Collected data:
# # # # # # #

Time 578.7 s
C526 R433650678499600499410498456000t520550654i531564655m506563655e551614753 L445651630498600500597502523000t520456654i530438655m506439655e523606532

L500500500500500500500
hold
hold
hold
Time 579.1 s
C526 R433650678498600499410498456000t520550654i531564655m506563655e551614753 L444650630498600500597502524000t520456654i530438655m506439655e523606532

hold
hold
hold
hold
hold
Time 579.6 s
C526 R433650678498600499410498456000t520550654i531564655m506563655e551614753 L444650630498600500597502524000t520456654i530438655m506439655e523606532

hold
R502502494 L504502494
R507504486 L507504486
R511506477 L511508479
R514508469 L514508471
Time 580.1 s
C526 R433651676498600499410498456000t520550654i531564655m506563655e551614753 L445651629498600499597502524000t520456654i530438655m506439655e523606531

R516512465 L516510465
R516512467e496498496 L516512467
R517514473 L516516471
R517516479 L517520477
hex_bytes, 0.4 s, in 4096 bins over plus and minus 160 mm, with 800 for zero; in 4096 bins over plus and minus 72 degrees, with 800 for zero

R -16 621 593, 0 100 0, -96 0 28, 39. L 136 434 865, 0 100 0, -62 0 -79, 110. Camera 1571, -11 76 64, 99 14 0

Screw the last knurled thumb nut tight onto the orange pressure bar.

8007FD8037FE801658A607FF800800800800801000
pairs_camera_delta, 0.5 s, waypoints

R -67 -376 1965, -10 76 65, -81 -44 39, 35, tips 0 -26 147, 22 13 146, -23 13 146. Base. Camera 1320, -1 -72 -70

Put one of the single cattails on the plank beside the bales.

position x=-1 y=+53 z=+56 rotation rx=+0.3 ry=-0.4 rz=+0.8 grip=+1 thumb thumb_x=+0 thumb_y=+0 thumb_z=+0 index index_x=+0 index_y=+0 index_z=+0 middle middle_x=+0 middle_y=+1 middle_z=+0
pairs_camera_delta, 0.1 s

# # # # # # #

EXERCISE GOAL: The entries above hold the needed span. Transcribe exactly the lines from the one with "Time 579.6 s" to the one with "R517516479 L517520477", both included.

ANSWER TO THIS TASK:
Time 579.6 s
C526 R433650678498600499410498456000t520550654i531564655m506563655e551614753 L444650630498600500597502524000t520456654i530438655m506439655e523606532

hold
R502502494 L504502494
R507504486 L507504486
R511506477 L511508479
R514508469 L514508471
Time 580.1 s
C526 R433651676498600499410498456000t520550654i531564655m506563655e551614753 L445651629498600499597502524000t520456654i530438655m506439655e523606531

R516512465 L516510465
R516512467e496498496 L516512467
R517514473 L516516471
R517516479 L517520477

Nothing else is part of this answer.